Teaching Global Romanticism concludes with a multimodal teaching demonstration of a course on “Black Atlantic Romanticisms.” The essay “#BlackLivesMatter: The Black Atlantic Matters” by Joel Pace discusses American literature in the context of the transatlantic slave trade, one of the major global networks of the eighteenth century. Pace shares ideas for teaching Phillis Wheatley’s poem “On Being Brought from Africa to America” (1773) in conjunction with the Black Lives Matter movement on Twitter, and draws on W. E. B. Du Bois’s notion of double consciousness to introduce students to the “double-voicedness” of Wheatley’s poem. This approach is applied in ways that emphasize the visual and aural aspects of poetry. One method involves comparing the “mind maps” generated by the online content company Credo Reference. The essay also provides ingenious techniques for helping students appreciate Wheatley’s own “map to salvation”; students learn scansion by exploring syncopation in musical traditions from the African diaspora. Globalism, in “ “#BlackLivesMatter,” indicates communication, lack of communication, and hidden communications about a legacy of discrimination.
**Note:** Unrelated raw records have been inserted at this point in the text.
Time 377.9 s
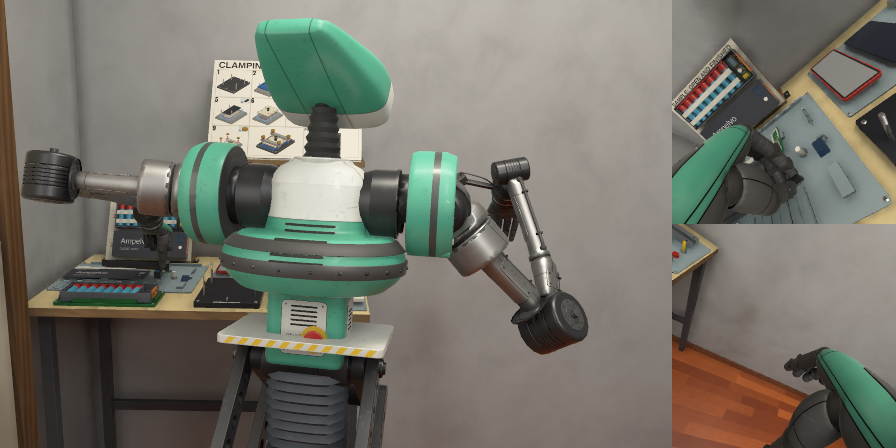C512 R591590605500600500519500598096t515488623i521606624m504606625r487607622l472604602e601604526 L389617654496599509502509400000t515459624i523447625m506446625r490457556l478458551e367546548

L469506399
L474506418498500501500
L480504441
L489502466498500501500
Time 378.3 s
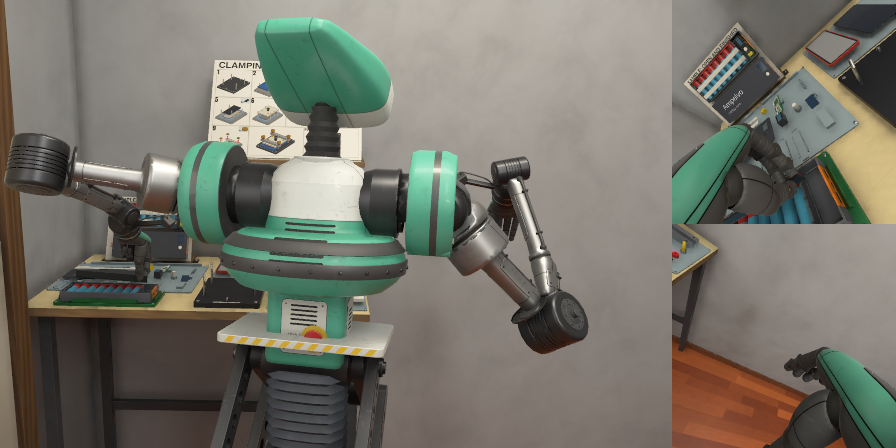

In rethinking the scope of Romantic-era literature, the six essays that form this volume on Teaching Global Romanticism invent new pedagogies. It is our hope that this volume will help instructors imagine approaches to expanding the borders of Romanticism beyond Britain and America, even when the texts themselves remain from those countries or in the English language. Bringing Anglophone Romanticism into conversation with writers from Continental Europe, Haiti, South America, or India deepens appreciation for the 1820s and 1830s, decades that have sometimes been neglected in the field, and revitalizes instructors’ appreciation for Romanticism and its unique perspective on the human condition. Collectively these essays demonstrate that the best way to teach Romanticism as a global body of literature is to expand the limits of our own knowledge as scholars.